The WOTUS question has been debated for decades in court, and varying presidential administrations have issued regulatory definitions of WOTUS that are quite expansive — and subjective — which was most definitely the case with the 2015 Obama EPA WOTUS Rule.
I was heartened back in 2020, when the Trump Administration released the Navigable Waters Protection Rule, which finally brought clarity and predictability to the nagging question of what a WOTUS should be. The Trump rule balanced state jurisdiction with federal responsibilities. As such, I was quite concerned when the Biden Administration released its final version of a new WOTUS definition, notably, on the Friday before New Year’s Eve, in the thick of the hustle and bustle of the holidays. This new definition, once again, places unnecessary burdens on the communities, farmers, businesses, and industries who rely on clean water and clarity of the law.

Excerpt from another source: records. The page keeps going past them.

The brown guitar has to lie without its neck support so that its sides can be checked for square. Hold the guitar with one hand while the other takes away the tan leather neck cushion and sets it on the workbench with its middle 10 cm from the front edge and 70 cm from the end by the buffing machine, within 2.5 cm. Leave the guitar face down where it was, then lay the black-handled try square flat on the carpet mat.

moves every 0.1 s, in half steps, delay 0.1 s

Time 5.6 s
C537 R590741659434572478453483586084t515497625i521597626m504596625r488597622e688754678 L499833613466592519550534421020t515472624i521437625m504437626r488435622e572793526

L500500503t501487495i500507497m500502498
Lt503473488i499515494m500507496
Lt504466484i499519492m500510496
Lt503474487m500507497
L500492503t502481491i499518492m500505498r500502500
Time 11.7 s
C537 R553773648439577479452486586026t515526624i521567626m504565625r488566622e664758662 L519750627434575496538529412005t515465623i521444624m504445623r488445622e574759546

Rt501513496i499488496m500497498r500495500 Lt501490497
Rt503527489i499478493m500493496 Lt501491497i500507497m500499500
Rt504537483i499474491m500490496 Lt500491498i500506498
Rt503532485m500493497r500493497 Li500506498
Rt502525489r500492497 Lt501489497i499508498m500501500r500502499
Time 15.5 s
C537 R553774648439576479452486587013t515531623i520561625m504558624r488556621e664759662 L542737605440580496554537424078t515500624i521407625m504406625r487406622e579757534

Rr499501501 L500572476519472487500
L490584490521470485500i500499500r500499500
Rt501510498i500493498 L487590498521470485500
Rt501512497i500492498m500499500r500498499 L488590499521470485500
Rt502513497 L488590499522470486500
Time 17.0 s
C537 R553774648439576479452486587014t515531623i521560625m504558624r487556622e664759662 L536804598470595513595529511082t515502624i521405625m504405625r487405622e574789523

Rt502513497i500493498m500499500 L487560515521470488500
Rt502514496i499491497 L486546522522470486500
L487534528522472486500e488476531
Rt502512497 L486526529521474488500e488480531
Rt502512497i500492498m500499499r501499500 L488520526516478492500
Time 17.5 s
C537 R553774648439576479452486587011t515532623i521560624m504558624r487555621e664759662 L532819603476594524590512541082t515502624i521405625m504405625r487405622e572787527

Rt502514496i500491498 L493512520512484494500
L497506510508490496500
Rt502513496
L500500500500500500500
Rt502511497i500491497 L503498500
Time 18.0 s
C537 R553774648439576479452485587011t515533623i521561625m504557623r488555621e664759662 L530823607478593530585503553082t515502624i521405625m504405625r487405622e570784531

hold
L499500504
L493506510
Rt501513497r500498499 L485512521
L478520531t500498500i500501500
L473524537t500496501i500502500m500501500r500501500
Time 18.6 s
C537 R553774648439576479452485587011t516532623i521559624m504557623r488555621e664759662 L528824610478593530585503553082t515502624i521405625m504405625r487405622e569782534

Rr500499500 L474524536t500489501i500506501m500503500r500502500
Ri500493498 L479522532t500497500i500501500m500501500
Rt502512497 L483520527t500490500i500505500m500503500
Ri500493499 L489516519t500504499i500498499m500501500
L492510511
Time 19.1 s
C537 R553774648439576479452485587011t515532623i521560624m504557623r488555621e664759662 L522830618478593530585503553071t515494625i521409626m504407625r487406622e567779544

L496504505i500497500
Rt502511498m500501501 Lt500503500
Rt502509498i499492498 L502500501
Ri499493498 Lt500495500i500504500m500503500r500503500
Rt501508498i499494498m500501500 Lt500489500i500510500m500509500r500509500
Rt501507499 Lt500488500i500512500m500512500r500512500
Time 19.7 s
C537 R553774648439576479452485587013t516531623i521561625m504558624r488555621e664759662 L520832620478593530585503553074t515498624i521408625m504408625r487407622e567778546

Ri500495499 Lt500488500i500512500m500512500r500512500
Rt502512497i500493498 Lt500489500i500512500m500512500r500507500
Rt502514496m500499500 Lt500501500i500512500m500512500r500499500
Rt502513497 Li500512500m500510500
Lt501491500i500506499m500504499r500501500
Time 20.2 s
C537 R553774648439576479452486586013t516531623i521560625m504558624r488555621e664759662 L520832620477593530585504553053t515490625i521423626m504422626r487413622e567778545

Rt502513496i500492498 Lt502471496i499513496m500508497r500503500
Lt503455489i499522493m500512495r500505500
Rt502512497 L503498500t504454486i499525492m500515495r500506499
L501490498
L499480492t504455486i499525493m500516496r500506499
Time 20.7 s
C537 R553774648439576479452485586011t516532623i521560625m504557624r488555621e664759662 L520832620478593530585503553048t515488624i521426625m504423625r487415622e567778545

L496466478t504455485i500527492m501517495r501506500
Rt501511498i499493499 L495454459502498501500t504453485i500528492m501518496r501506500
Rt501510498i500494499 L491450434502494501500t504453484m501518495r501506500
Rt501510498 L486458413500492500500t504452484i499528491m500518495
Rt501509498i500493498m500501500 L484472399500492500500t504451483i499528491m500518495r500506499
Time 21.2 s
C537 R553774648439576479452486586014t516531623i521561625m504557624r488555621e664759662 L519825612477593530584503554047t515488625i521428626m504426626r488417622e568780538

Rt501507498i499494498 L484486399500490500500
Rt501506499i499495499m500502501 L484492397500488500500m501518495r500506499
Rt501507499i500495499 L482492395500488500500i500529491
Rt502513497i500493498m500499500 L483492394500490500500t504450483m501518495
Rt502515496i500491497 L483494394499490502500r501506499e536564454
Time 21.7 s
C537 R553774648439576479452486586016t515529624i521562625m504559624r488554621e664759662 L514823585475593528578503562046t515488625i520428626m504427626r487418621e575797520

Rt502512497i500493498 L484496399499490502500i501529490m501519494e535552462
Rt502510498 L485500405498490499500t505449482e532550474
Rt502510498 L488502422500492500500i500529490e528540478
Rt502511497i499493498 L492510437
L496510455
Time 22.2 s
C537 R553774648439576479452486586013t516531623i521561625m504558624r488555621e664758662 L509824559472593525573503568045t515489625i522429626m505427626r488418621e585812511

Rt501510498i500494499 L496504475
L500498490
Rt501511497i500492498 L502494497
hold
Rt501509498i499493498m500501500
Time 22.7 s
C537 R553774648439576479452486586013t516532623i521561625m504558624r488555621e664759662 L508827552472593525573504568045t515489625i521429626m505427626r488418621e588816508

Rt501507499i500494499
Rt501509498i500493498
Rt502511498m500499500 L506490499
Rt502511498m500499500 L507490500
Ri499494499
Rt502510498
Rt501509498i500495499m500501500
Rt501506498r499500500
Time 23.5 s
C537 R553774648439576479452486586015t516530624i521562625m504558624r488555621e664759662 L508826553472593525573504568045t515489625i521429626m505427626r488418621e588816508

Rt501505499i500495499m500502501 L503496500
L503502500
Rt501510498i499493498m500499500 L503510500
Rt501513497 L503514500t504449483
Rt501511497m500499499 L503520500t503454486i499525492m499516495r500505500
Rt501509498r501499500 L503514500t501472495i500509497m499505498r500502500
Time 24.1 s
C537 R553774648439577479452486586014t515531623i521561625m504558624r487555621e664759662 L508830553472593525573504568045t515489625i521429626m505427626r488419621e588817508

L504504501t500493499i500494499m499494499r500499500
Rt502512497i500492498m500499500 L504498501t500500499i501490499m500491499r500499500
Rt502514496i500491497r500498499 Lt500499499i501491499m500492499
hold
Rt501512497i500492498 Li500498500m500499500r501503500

For example, in areas like North Carolina’s Seventh District, where storms can be frequent, water often lingers in areas that shouldn’t be classified as wetlands. This inconsistency of the law’s interpretation and the ever-changing status of the weather promises years of headaches and legal wrangling for North Carolinians and Americans.
Early last year, the Supreme Court announced it would hear a case on the definition of WOTUS, which highlights the enormous impacts these rulemakings have on citizens across the country. In addition to the content of the Biden Administration’s WOTUS rule itself, I am particularly disappointed they forced it on the public before the Supreme Court’s forthcoming decision. This decision irresponsibly risks taxpayer resources and everyone’s time, as the Supreme Court could very well send the administration back to the drawing board on a WOTUS definition – ultimately creating even more confusion and uncertainty. It would be common sense to pause and wait to see what the Supreme Court decides before jamming this through now.
It is for this reason, along with those I mentioned previously, that Chairman Graves and I are leading, along with more than 150 of my Republican colleagues, a Congressional Review Act resolution that would void this ill-advised rulemaking. We should not have to take this step, as the Biden Administration did not have to take this action. However, this is the situation we find ourselves in, and I am confident the House will pass the resolution.
I’m looking forward to hearing from our panel today about how the Biden Administration’s actions will impact various sectors of the economy and our constituents.